Appearing before the Senate, Prof. Aduol has steadfastly defended his administration’s actions. He maintains that the diversion of pension funds into the university’s operational accounts was a necessity born of desperation, arguing that the National Treasury consistently failed to provide sufficient funding to the institution. According to this defense, the administration was forced to choose between keeping the university doors open and meeting its pension remittance obligations, and it chose the former.
However, this argument has been met with skepticism by both oversight bodies and legislative representatives. Senator Joe Nyutu of Murang'a and other members of the committee have challenged the logic of prioritizing operational expenses at the expense of legally mandated staff contributions. Critics argue that the decision to operate an unregistered pension scheme, combined with the rapid depletion of funds, suggests a fundamental breach of fiduciary duty that goes beyond standard fiscal strain.
The Retirement Benefits Authority (RBA) Chief Executive Officer, Charles Machira, further complicated the defense by labeling the scheme’s status as catastrophic. His testimony highlighted that the university’s actions violated the Retirement Benefits Act, and that the failure to ring-fence staff contributions created an environment where the funds were effectively treated as a free operating budget.
The fallout from this scandal has had a profound impact on the livelihoods of those who once served the university. Retirees, who expected to live out their golden years with dignity, are now confronting a reality where they can only recover a fraction of their accrued benefits—in many cases, as little as KES 170,000 for every KES 1 million originally saved. The psychological and financial distress has been well-documented, with some former staff members passing away before seeing any semblance of justice or compensation.
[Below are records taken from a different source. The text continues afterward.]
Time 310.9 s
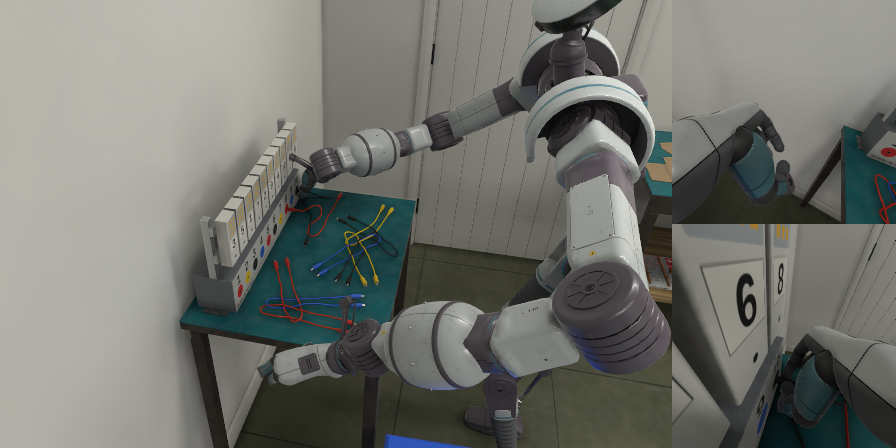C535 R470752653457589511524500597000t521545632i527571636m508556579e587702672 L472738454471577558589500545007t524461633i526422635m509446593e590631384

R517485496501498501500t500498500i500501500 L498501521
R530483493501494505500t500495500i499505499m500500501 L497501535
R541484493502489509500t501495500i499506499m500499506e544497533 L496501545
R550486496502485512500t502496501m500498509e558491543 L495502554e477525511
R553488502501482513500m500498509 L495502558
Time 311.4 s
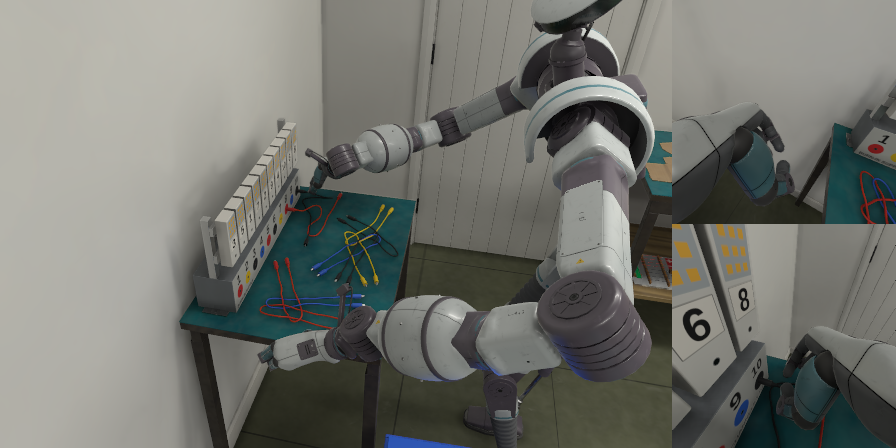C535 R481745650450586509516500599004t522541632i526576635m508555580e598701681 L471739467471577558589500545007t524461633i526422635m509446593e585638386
The High Court has ordered the liquidation of the scheme, a move intended to preserve whatever assets remain for the victims. Yet, for many, the legal process is slow and uncertain. The appointment of an official receiver to manage the remnants of the fund is a cold comfort to those who have been waiting years for their money, only to find the coffers empty.
The controversy surrounding Prof. Aduol poses a delicate question for Kenya’s democratic infrastructure. As an IEBC commissioner, he is charged with presiding over the integrity of electoral processes, a role that demands the highest standards of personal and professional conduct. The Senate investigation serves as a critical stress test for the independence and accountability of public officials.
While Prof. Aduol remains in his post, the parliamentary scrutiny continues to cast a long shadow. The Senate Committee on Labour and Social Welfare has signaled that its probe is far from concluded, with plans to summon CEOs from banking and pension management firms that facilitated the TUK accounts. As the legal battles continue, the public remains vigilant, waiting to see whether the principles of accountability will apply to those in positions of high power as firmly as they do to the rest of the workforce.
The case of the TUK pension collapse is a cautionary tale about the vulnerability of public funds when oversight is absent. Ultimately, the resolution of this scandal will serve as a bellwether for whether institutions can truly hold their leaders to account, or if the life savings of thousands will remain a permanent casualty of administrative mismanagement.